TRIBUNMANADO.CO.ID - Jembatan Sukarno, Manado, Provinsi Sulawesi Utara (Sulut), menjadi saksi perjuangan hidup Iniesta Pontoh (Nesta) dan Alfalino Mokotika (Tayo).
Keduanya ketiduran di jembatan itu.
Kejadian tak biasa itu viral.
Lantas keduanya kepergok patroli Sat Pol PP Manado, dibina di shelter Dinas Pemberdayaan Perempuan dan Perlindungan Anak (DP3A).
Namun keduanya tak heran.
Kembali ditemukan di jembatan itu.
Selidik punya selidik, keduanya bukan anak jalanan.
Mereka tidur di jembatan karena ketiduran akibat kelelahan bekerja memulung serta menjual kantong plastik.
Kedua bocah itu melakukannya demi membantu dapur ibu mereka tetap mengepul.
Ayah Nesta sudah tiada, menyisakan perjuangan bertahan hidup yang berat di pundak sang ibu.
Pahitnya ekonomi sempat merenggut ruang kelas dari hidup mereka.
Nesta dan Tayo putus sekolah dari SD GMIM 3 Tuminting.
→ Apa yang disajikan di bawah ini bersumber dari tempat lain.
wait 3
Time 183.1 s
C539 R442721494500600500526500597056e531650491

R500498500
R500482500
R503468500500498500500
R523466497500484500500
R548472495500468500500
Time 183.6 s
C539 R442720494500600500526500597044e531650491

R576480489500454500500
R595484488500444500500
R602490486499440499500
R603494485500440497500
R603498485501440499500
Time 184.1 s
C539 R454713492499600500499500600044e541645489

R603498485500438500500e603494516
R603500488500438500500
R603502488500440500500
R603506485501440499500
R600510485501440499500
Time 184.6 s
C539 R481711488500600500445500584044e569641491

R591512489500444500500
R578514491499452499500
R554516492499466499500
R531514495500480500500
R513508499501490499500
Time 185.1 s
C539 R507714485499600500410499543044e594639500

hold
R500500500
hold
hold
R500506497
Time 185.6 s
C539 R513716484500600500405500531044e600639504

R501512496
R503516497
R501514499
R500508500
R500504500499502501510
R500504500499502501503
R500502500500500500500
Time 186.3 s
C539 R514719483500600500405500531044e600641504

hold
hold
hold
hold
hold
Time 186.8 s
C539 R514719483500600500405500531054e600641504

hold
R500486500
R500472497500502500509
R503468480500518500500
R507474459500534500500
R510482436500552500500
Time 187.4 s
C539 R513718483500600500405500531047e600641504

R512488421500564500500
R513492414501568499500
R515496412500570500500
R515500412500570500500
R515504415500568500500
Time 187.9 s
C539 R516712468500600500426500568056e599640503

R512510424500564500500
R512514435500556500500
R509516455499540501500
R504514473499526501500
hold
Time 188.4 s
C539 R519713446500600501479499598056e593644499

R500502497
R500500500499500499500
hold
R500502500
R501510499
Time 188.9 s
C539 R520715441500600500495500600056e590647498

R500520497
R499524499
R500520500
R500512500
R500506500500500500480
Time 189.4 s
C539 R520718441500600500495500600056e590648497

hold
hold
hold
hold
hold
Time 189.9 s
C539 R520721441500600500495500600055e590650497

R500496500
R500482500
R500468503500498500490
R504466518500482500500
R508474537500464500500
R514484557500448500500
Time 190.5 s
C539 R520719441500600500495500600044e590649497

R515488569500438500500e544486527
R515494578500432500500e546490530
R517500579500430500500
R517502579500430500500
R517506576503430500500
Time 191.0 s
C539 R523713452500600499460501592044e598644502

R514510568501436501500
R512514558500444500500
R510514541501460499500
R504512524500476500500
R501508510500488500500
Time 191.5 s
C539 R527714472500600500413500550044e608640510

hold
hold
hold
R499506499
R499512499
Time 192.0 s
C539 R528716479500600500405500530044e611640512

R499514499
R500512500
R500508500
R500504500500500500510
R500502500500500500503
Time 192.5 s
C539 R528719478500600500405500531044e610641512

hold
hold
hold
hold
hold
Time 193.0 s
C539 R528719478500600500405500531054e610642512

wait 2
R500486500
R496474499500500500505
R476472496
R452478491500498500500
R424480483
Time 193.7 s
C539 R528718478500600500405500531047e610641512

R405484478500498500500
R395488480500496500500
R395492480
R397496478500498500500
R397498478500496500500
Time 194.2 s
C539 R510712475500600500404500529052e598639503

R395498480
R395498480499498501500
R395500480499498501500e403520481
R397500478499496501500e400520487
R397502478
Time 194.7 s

Kisah pilu ini akhirnya mengetuk pintu hati jajaran Pemerintah Kota (Pemkot) Manado.
DP3A Kota Manado bergerak cepat turun tangan.
Dipimpin langsung oleh Kepala DP3A Manado, Meisje Wollah, instansi ini melakukan gerak kemanusiaan yang menyentuh.
Mereka tidak hanya datang memberi nasihat, tapi membawa solusi konkret demi masa depan kedua bocah tersebut.
"Kami memfasilitasi mereka untuk kembali ke sekolah.
Kondisi ekonomi tidak boleh menjadi penghalang bagi hak anak untuk mendapatkan pendidikan," ujar Meisje dengan nada penuh empati.
DP3A Manado langsung berkoordinasi dengan pihak SD GMIM 3 Tuminting.
Guna memastikan Nesta dan Tayo tidak minder saat kembali ke kelas, Meisje membawa langsung buah tangan khusus: seragam sekolah baru yang bersih, tas, sepatu, kaus kaki, hingga buku tulis.
Semua perlengkapan itu diserahkan langsung kepada kedua anak.
Tak tanggung-tanggung, aksi jemput bola ini melibatkan sinergi total di tingkat bawah.
Kunjungan ke rumah keluarga dan pihak sekolah turut didampingi oleh Lurah Tuminting, Kepala Lingkungan III, hingga Pelayan Khusus/Penatua Kolom 9 GMIM Nazareth Tuminting.
Sinergi ini memastikan bahwa lingkungan sekitar ikut mengawasi dan menjaga agar kedua anak tidak lagi kembali tidur di jembatan yang berbahaya.
"Besok mereka sudah harus langsung melapor ke sekolah dan mulai mengikuti kegiatan belajar," tegas Meisje Wollah memberikan arahan.
Di balik baju kumal dan wajah lelah mereka saat mengasong di pasar, Nesta dan Tayo ternyata menyimpan bara api yang menyala-nyala.
Saat ditanya tentang masa depan, mata mereka berbinar.
Keduanya kompak menjawab satu cita-cita yang gagah: menjadi prajurit Tentara Nasional Indonesia (TNI).
Meisje Wollah pun melepas kedua anak tersebut dengan pesan penutup yang sarat akan motivasi dan haru.
"Anak-anak harus tetap semangat belajar. Masa depan masih terbuka lebar, dan harapan tidak pernah hilang," kuncinya tersenyum optimis menatap masa depan Nesta dan Tayo.